Remorse is not enough

  • Remorse is a positive step in the right direction, but repentance is an important next step. Repentance means “to turn around,” to change one’s actions, and to start a new way of living in the world. Most people who abuse cannot reach repentance by themselves. They need professional help to explore why they were abusive, and help them to understand empathetically what it is they have done.
  • When they have truly realized the depth of their violence, they may be ready to repent. Repentance may happen in the court process, when they hear a judge tell them they have committed a crime. Repentance may come in the long months or years of a prison sentence. Or repentance may come when friends stay the course and love them, while still holding them accountable for what they’ve done.

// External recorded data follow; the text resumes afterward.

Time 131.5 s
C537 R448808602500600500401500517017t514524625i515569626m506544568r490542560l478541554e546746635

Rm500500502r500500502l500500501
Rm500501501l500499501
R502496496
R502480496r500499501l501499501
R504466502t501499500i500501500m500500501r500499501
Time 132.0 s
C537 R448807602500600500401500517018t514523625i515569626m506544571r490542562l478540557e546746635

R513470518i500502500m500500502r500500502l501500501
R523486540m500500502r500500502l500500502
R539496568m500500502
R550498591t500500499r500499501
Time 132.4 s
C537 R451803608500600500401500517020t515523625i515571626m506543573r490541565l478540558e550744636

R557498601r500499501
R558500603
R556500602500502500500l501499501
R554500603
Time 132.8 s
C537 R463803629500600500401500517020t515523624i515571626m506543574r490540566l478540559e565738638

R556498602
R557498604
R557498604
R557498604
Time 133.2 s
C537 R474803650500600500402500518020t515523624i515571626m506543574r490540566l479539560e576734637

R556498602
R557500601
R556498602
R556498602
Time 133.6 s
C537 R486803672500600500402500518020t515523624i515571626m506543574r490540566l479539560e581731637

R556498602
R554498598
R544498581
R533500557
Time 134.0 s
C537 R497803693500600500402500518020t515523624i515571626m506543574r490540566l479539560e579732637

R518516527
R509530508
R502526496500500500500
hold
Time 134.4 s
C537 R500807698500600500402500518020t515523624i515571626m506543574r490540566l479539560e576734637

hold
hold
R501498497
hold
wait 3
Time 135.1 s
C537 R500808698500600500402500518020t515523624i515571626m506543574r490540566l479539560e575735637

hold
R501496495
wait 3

  • True repentance is accompanied by a desire to make restitution. Justice-making isn’t something that just happens with words. Restitution is the positive, concrete ways that the offending person shows that they want to right what they have done wrong. This may mean paying for counselling for the survivor or replacing items they have damaged. It may mean giving the abused person space because that is what she needs. In the healing journey, the person who has been victimized is in control. The person who abused is not in control, and that can be very hard for them to accept.
  • Forgiveness is a very complicated topic with people who have offended. They may quickly want to be forgiven, long before they have come to terms with what they’ve done, and long before they have repented, or said they were sorry. A quick “Sorry” to someone who has been violated is more hurtful than anything else. Remember, the victim may have heard a lot of private “Sorries,” so it likely is meaningless to them. People who abuse hope that “Sorry” is a “Get out of jail free card.”
  • As a pastor, you can acknowledge the desire for forgiveness, while saying that there is a right time to pursue that, but that time is not now. Only after there has been ample time for repentance, for acknowledgement of the crime, and for restitution, forgiveness discussions can start to happen. Of course, God can forgive us long before human beings can do this; you can always pray for God’s forgiveness. God knows the human heart, and our true state of mind.